On pourrait consacrer l’essentiel de ce compte rendu à chanter les louanges de Roberto Alagna. Et ce serait amplement mérité. Ce nouvel album le montre intact de jouvence, d’éclat et de mordant. Trente ans après ses débuts au concours Pavarotti, Alagna affiche une santé vocale insolente. Tout est chanté avec vaillance, aucun subterfuge ne vient amoindrir la sincérité d’un artiste qui veut en permanence tout donner. A ces moyens physiques somptueux, à cet engagement de chaque instant, à toutes ces qualités que Sylvain Fort détaillait avec gourmandise dans son récent article d’hommage, il faut ajouter une diction qui permet de comprendre toutes les inflexions des textes et de singulariser les personnages avec intelligence, loin du cliché du ténor qui aligne ses rôles en les claironnant de manière toujours semblable. A 55 ans, beaucoup de ses collègues ont leur avenir derrière eux et montrent des signes de fatigue. Rien de tel ici, et on attend avec impatience les prochains enregistrements d’un artiste qui semble ne jamais se reposer sur ses lauriers.
Pourtant, la prestation d’Alagna, si solaire soit-elle, n’est pas la chose la plus essentielle de cet album. Ce qui est fabuleux, c’est qu’un artiste de cette trempe, dans un répertoire où il est aussi à l’aise, sache faire sa place – et quelle place ! – à sa partenaire, Aleksandra Kurzak.

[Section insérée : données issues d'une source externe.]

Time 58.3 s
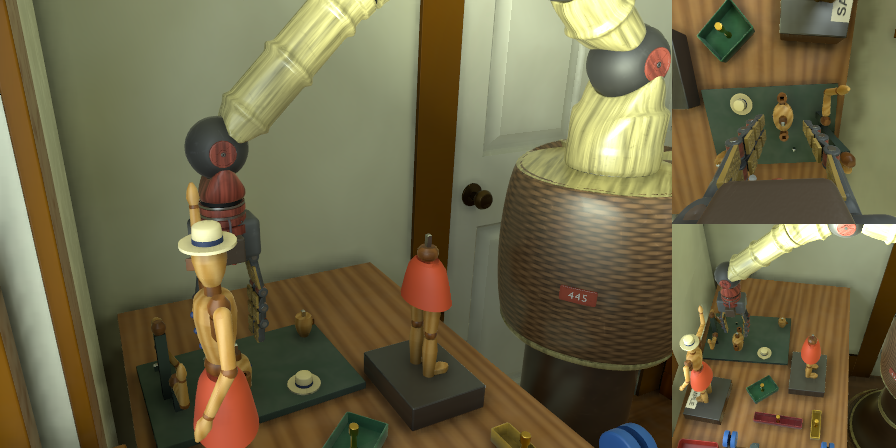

Il faut entendre la façon qu’il a de communiquer son excellence à la soprano, de l’amener sur les cimes où lui évolue depuis longtemps, en entourant sa voix lorsqu’elle donne des signes de fragilité, en la laissant se déployer en toute liberté lorsqu’elle a trouvé son assise. Le duo de Madame Butterfly est un parfait exemple : Alagna commence, et donne le ton, d’abord celui de la douceur et de la mise en confiance, qui aide la soprano à poser les fondations de son chant, puis il fait monter la passion, qui embrase aussi vite sa partenaire. Une fois le flambeau allumé, cela devient un festival d’aigus, un concours à celui qui lancera les notes les plus enivrantes.
La carrière déjà prestigieuse de l’artiste polonaise a permis à de nombreux spectateurs de relever ses atouts : une technique souveraine, affûtée par la fréquentation du bel canto, doublée d’une expressivité très sure, et surtout, le je-ne-sais-quoi qui fait défaut à tant de jeunes chanteuses du circuit international : une couleur vocale, un grain immédiatement reconnaissable, une griffe qui lui appartient en propre, et qui la distingue de tant d’autres « jolies voix ». Aleksandra Kurzak sait en outre caractériser ses personnages, sans verser dans l’outrance : elle est une Tosca jalouse mais pas hystérique, une Manon légère mais pas minaudante, une Mimi touchante mais qui ne larmoie pas … Des ombres d’un glorieux passé sont audibles dans son chant. Tantôt Freni pour la sincérité, tantôt Callas pour la fêlure du timbre, tantôt Scotto pour la fièvre dans l’aigu : mais Alexandra Kurzak ne copie personne. Elle butine son miel partout où cela lui semble bon, et offre sa synthèse, toute personnelle. Loin donc d’être l’album people que certains craignaient, ce disque propose deux artistes à égalité : l’un au sommet de ses moyens, l’autre prête à accéder aux plus hautes marches du monde lyrique. Un passage de témoin ?
A noter enfin, la qualité de l’accompagnement orchestral de Riccardo Frizza à la tête du Sinfonia Varsovia. Alors que Puccini réclame normalement la continuité et le temps long, le chef parvient à donner vie à ces extraits d’opéras si peu aptes à être coupés en tranche. Flattés par une prise de son qui ne craint pas l’hédonisme, les instrumentistes polonais déversent un flot de beautés presque excessives. Le tragique puccinien n’est pas toujours au rendez-vous, mais il est presque impossible de résister, surtout que cette démonstration d’orchestre grand style est en parfaite adéquation avec le chant de deux tourtereaux de l’art lyrique. Beaucoup vous diront que tout cela est du kitsch, du marketing, du clinquant. Ils ont tort. C’est de l’amour en musique, tout simplement.